We think of the cumulative effect of bad education being just more bad education. But we don’t think that there’s a detonation point. And what Kerner did, definitively, was point to the way that police were only one element of the bigger picture of social inequality, and point to the fact that just because the police sparked these uprisings did not mean that they were the sum total of the causes.
Some worry that an intense focus on policing can make it difficult to confront other institutional failures. What do you make of that?
Especially in this climate of policing, it’s hard to say that we’re focusing too much on police. But when you look at it in the bigger picture, are you really asking to say, “Oh, we want to create perfect policing but still have subpar schools, subpar housing, employment gaps, subpar health care”? So, I don’t even know if it’s possible to reform simply one institution that interacts with people and solve the problem, because the fact is, people experience all of these things in the course of their day.
So, the police are a crucial element, but they aren’t the only element. And Kerner, I think, masterfully threaded that in a way that I don’t think many people saw at that particular moment. But they looked at this and said, “Here are the problems with policing as we see it.” One of the notable ones was talking about the lack of diversity on police forces, but they also talked about media coverage. They were looking at the sum total of people’s experiences. And I think that’s one of the reasons why we keep coming back to it as a touchstone in this conversation.

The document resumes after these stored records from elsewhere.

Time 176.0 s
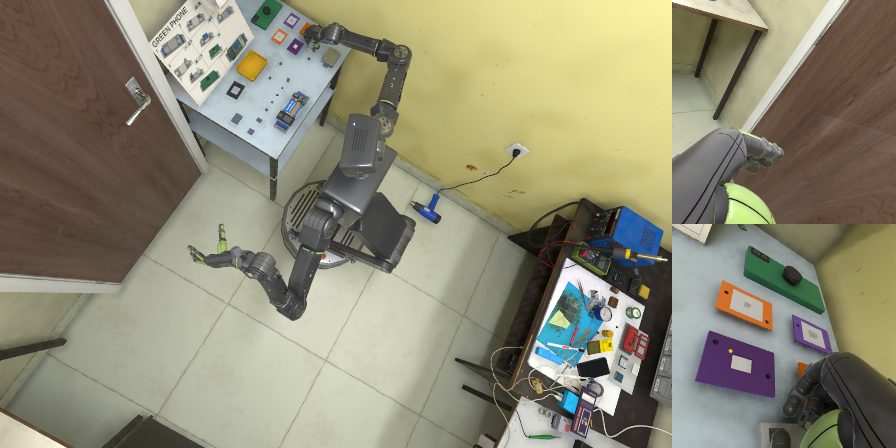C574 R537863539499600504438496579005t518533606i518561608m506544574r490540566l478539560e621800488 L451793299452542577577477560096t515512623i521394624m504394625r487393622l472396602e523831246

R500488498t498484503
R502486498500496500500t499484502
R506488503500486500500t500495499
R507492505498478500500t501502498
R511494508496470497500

How should the media move toward more accurately covering the various structural inequalities — substandard housing, segregated neighborhoods — at the heart of Black rebellion?
I think that we’re making progress on that, actually. In some of the media coverage I saw last summer on PBS and MSNBC — I’m a commentator on MSNBC, so full disclosure — people were looking thoroughly and deeply into the kind of hidden parts of the outrage, what was going on beneath the surface.
That wasn’t the case in Ferguson (during the uprising, in 2014). When I went to Ferguson and the governor showed up, he was thinking that he was there to talk about Michael Brown (the Black 18-year-old who was fatally shot by a White police officer), but people were talking about roads, about school quality, about all these things that I eventually realized were at the heart of the conflict and made people understand Brown not as an anomaly but as a kind of ultimate conclusion. If you think that people deserve poor schools or deserve poor roads or poor services in general, the ultimate extension of that contempt is that now we see that our city services are willing to kill you.
I think that I saw more of that kind of holistic examination last summer than I’ve probably ever seen before in my life. And so to answer your question directly, the media has an outsized role to play in framing how we understand these things. And there’s always the odd chance that you’ll have a kind of rogue set of government people like Kerner who will get together in a room and decide to actually tell the truth.